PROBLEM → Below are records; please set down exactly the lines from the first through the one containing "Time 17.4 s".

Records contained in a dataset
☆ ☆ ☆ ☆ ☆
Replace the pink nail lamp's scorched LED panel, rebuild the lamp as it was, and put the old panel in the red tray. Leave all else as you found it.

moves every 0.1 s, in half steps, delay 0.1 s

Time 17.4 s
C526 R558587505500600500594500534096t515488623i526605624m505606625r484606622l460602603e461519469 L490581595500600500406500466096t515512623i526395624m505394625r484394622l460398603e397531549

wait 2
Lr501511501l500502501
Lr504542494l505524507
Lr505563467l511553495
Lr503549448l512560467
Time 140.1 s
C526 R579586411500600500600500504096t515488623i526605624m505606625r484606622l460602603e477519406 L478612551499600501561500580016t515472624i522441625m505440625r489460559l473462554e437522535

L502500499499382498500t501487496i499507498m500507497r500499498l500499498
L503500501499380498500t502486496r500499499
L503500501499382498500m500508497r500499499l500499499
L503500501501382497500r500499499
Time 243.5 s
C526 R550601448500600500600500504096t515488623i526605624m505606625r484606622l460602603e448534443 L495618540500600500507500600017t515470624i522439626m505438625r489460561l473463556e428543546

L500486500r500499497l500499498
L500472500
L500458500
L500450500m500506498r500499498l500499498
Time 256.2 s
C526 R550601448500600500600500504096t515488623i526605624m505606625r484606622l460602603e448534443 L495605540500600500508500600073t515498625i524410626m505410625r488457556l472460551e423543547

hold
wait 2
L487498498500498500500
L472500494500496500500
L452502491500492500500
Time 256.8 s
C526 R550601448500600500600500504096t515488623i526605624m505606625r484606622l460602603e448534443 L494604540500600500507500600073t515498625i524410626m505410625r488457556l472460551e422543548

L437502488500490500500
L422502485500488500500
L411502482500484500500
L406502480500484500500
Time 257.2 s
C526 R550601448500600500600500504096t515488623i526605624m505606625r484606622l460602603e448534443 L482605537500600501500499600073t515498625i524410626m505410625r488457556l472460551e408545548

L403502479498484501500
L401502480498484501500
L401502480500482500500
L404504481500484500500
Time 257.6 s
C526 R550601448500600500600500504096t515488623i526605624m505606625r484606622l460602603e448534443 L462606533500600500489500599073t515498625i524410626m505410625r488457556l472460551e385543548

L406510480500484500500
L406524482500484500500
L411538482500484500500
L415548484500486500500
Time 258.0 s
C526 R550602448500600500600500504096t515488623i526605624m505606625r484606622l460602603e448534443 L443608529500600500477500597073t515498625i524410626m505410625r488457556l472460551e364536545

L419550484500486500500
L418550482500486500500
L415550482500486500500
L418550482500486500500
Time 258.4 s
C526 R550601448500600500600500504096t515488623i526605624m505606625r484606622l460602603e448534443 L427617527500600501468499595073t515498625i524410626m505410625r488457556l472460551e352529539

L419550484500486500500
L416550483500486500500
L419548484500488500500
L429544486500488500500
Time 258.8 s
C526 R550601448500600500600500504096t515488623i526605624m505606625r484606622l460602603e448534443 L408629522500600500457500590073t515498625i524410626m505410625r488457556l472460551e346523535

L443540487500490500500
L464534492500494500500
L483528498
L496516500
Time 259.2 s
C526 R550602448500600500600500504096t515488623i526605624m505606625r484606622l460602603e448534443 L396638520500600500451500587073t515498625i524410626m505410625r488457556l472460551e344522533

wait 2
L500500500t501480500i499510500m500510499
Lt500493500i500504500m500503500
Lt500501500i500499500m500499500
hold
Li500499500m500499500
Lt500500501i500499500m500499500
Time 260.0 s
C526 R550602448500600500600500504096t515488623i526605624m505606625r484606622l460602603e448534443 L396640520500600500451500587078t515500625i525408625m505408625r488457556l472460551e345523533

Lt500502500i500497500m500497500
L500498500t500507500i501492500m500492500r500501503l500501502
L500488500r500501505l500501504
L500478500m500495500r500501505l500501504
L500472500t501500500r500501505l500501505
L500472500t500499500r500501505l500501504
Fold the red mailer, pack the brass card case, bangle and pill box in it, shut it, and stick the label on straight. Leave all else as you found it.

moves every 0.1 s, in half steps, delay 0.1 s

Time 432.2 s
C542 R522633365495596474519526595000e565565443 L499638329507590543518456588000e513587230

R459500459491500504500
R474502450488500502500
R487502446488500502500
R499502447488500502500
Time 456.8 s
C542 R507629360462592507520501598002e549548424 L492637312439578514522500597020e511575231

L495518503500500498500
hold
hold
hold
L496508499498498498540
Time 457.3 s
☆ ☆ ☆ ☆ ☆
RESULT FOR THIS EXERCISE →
Replace the pink nail lamp's scorched LED panel, rebuild the lamp as it was, and put the old panel in the red tray. Leave all else as you found it.

moves every 0.1 s, in half steps, delay 0.1 s

Time 17.4 s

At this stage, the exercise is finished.